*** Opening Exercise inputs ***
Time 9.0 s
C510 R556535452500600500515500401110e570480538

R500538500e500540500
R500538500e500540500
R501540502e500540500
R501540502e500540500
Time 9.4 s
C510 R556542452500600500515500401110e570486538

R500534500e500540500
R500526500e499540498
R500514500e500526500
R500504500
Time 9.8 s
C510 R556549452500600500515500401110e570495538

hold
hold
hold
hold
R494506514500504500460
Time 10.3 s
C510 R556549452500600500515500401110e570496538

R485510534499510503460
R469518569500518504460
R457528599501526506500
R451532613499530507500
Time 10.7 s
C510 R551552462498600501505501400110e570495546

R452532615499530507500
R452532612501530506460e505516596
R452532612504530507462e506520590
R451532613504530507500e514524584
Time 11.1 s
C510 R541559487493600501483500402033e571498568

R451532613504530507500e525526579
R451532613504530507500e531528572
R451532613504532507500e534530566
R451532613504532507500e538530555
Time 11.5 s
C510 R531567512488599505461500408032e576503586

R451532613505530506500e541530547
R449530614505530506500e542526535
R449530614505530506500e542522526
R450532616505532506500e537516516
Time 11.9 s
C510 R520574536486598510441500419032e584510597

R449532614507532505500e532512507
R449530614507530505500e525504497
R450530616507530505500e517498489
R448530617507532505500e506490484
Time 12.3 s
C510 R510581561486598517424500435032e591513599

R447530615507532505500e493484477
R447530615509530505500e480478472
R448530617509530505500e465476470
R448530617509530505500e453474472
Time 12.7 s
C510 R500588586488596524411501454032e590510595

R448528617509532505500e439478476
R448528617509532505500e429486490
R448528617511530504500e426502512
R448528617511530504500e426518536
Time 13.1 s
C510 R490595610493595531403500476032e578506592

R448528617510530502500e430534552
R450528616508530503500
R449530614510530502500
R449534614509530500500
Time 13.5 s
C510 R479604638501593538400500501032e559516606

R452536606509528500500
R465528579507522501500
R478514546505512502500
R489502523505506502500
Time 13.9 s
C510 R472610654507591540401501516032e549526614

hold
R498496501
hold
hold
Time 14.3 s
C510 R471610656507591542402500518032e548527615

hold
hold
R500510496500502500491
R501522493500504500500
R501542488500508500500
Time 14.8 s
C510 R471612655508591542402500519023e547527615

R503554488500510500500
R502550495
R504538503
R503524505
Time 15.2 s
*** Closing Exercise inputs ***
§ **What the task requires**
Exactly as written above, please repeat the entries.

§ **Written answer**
Time 9.0 s
C510 R556535452500600500515500401110e570480538

R500538500e500540500
R500538500e500540500
R501540502e500540500
R501540502e500540500
Time 9.4 s
C510 R556542452500600500515500401110e570486538

R500534500e500540500
R500526500e499540498
R500514500e500526500
R500504500
Time 9.8 s
C510 R556549452500600500515500401110e570495538

hold
hold
hold
hold
R494506514500504500460
Time 10.3 s
C510 R556549452500600500515500401110e570496538

R485510534499510503460
R469518569500518504460
R457528599501526506500
R451532613499530507500
Time 10.7 s
C510 R551552462498600501505501400110e570495546

R452532615499530507500
R452532612501530506460e505516596
R452532612504530507462e506520590
R451532613504530507500e514524584
Time 11.1 s
C510 R541559487493600501483500402033e571498568

R451532613504530507500e525526579
R451532613504530507500e531528572
R451532613504532507500e534530566
R451532613504532507500e538530555
Time 11.5 s
C510 R531567512488599505461500408032e576503586

R451532613505530506500e541530547
R449530614505530506500e542526535
R449530614505530506500e542522526
R450532616505532506500e537516516
Time 11.9 s
C510 R520574536486598510441500419032e584510597

R449532614507532505500e532512507
R449530614507530505500e525504497
R450530616507530505500e517498489
R448530617507532505500e506490484
Time 12.3 s
C510 R510581561486598517424500435032e591513599

R447530615507532505500e493484477
R447530615509530505500e480478472
R448530617509530505500e465476470
R448530617509530505500e453474472
Time 12.7 s
C510 R500588586488596524411501454032e590510595

R448528617509532505500e439478476
R448528617509532505500e429486490
R448528617511530504500e426502512
R448528617511530504500e426518536
Time 13.1 s
C510 R490595610493595531403500476032e578506592

R448528617510530502500e430534552
R450528616508530503500
R449530614510530502500
R449534614509530500500
Time 13.5 s
C510 R479604638501593538400500501032e559516606

R452536606509528500500
R465528579507522501500
R478514546505512502500
R489502523505506502500
Time 13.9 s
C510 R472610654507591540401501516032e549526614

hold
R498496501
hold
hold
Time 14.3 s
C510 R471610656507591542402500518032e548527615

hold
hold
R500510496500502500491
R501522493500504500500
R501542488500508500500
Time 14.8 s
C510 R471612655508591542402500519023e547527615

R503554488500510500500
R502550495
R504538503
R503524505
Time 15.2 s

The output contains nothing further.